Greenfield has done yoga for six years and says she has benefited greatly from the exercises. When she began, she could not touch her toes. Now, her hands touch the ground.
“You gain muscle all over your body. I played soccer and basketball and tennis, but yoga made me feel the best and the strongest,” she said.
If students live off campus or just have the urge to escape Oakland, there are many yoga and pilates studios to choose from. In Shadyside, students can go to Amazing Yoga and Yoga Flow. Both studios offer a form of yoga called power vinyasa flow.
Power vinyasa flow yoga is a form of hot yoga. The heat is turned up in this class to about 85 degrees. Vinyasa is a term in yoga that refers to the breath-synchronized movement that participants use throughout the practice. This means that with every yoga pose, there is an inhale and an exhale that incorporates the movements to form the “flow” part of the exercise.
Power vinyasa flow will leave you feeling refreshed and sweaty. Throughout a power yoga, the body eliminates toxins in the body through sweat. Other benefits of yoga include increased flexibility, a stronger core and an increase in energy and relaxation.
The Shadyside studios show that there is something enticing about vinyasa flow. Amazing Yoga was even voted the best yoga studio in the Pittsburgh City Paper and The Best of the Burgh in the Pittsburgh Magazine in 2011.
But Yoga Club offers courses for beginners. It introduces students to yoga as an exercise in order to spread its popularity across campus. Greenfield finds it to be exceptionally soothing.
“The best thing I find with yoga is how you feel after you have a session. You feel very calm and the next day, you feel sore,” she said.
Dance it out
After sitting at a desk all day studying, relaxation may sound appealing, but jumping around and moving may have more appeal. This is when it might be time for Zumba.

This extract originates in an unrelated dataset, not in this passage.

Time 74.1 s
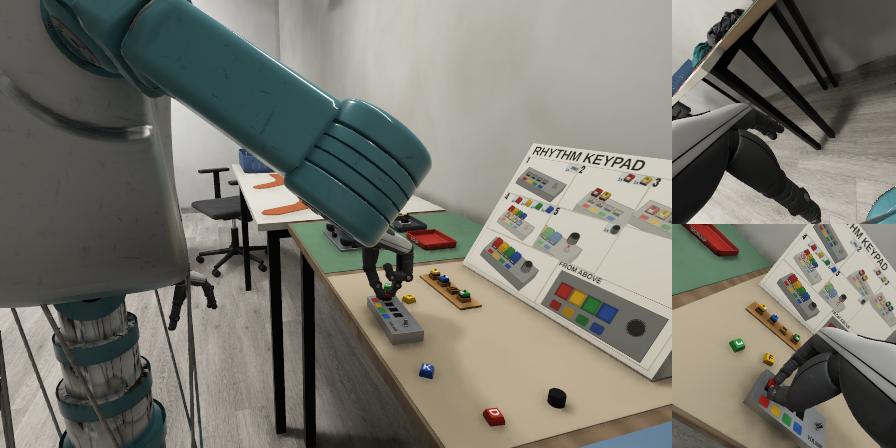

Zumba is becoming more popular as fans of “Dancing with the Stars” get inspired by the salsa and tango sessions that have dancers rocking sleek silhouettes. This latin-inspired dance has been known to be addictive and acts as a workout that has participants unknowingly burning calories. Rogers immediately said that Zumba was “very trendy among students.”
Pitt offers students the chance to participate in the Healthy U Fitness program, a set of classes offered through the Office of Intramurals and Recreation. Zumba is one of the classes that are offered through this program.
When looking for Zumba off-campus, there are a few different places to choose from. There are gyms throughout Shadyside and Squirrel Hill, which offer Zumba classes for members. Zumba’s website — www.Zumba.com — assists in finding classes all over Pittsburgh.
If Zumba inspires you to go out dancing for a night of fun, check out salsa dancing opportunities in Pittsburgh. Mexico City, located Downtown, offers free lessons before a full night of dancing from 10:15-2 a.m. Salsa Pittsburgh has a website full of dancing lessons and salsa socials going on throughout the city. You can explore it at www2.salsapittsburgh.com.
These options will help to reinvent workout strategies, turning the somewhat boring treadmill into a more fun excuse to get to the gym.